Investigation Subject Identification: Investigators search for persons and organisations using partial names, known identifiers, or approximate details, with fuzzy and phonetic matching uncovering potential matches despite incomplete or misspelled information.
Customer Due Diligence Screening: Compliance teams search entity databases during onboarding to identify existing profiles, prior investigation involvement, and potential duplicate records before creating new customer profiles.
Cross-Reference Discovery: Analysts use identifier-based search to cross-reference entities across data sources, finding matching passport numbers, tax identifiers, or registration numbers that link seemingly unrelated profiles.
Geographic Pattern Analysis: Investigators search for entities concentrated in specific geographic areas to identify potential networks, co-located businesses, or address-sharing patterns relevant to financial crime investigations.
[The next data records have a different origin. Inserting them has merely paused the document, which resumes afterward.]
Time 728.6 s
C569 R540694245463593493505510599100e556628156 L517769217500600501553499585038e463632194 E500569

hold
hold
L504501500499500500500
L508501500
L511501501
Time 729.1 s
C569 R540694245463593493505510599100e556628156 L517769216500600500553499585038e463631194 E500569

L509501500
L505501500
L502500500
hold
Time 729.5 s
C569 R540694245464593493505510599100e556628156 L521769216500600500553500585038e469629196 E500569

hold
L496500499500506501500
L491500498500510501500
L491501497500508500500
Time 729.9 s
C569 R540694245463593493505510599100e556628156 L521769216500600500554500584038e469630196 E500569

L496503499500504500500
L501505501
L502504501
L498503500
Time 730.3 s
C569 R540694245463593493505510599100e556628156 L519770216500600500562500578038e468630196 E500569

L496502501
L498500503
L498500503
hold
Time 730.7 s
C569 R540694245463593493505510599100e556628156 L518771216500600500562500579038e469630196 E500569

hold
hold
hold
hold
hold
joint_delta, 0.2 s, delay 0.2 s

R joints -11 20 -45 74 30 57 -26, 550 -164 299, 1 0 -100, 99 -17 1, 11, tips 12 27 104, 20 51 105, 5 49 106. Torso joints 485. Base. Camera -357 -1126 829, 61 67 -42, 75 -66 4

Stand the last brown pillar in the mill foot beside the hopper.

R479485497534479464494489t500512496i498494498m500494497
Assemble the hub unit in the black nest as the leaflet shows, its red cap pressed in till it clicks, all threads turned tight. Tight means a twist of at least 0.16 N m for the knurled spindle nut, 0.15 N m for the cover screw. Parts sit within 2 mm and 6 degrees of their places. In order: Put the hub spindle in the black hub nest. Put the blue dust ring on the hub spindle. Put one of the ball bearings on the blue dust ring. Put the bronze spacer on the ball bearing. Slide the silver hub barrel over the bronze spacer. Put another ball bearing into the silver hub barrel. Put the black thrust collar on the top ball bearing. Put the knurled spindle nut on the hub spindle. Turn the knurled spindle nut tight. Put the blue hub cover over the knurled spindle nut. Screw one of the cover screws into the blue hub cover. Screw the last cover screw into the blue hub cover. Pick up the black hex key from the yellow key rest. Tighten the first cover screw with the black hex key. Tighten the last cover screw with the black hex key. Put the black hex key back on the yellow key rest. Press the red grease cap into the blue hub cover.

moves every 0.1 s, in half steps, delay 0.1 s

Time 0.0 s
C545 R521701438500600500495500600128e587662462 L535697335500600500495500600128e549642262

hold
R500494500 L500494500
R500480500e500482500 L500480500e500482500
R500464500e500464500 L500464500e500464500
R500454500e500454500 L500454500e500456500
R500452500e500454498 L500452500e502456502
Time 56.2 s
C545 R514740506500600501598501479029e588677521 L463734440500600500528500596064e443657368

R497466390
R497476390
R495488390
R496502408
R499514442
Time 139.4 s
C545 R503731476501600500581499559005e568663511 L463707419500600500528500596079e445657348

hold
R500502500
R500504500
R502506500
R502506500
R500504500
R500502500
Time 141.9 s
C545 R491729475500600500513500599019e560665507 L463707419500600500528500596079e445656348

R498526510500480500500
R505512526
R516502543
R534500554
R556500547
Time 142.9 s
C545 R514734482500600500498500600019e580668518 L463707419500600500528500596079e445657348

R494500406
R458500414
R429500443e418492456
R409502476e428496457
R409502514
Ongoing Monitoring Alerts: Saved searches with scheduled execution automatically detect new entities matching investigation criteria, alerting analysts when persons or organisations of interest appear in the system.
Data Quality Assessment: Search capabilities enable data stewards to identify potential duplicate profiles, incomplete records, and data inconsistencies through targeted queries and faceted analysis of entity populations.

Integration#

The Profile Search and Discovery module integrates with the platform's profile management, investigation management, and entity resolution systems. Search results feed into investigation workspaces and due diligence workflows, saved searches connect to alerting and notification systems, and search analytics inform data quality dashboards. The module supports field-level access controls and audit logging for complete tracking of all search activities.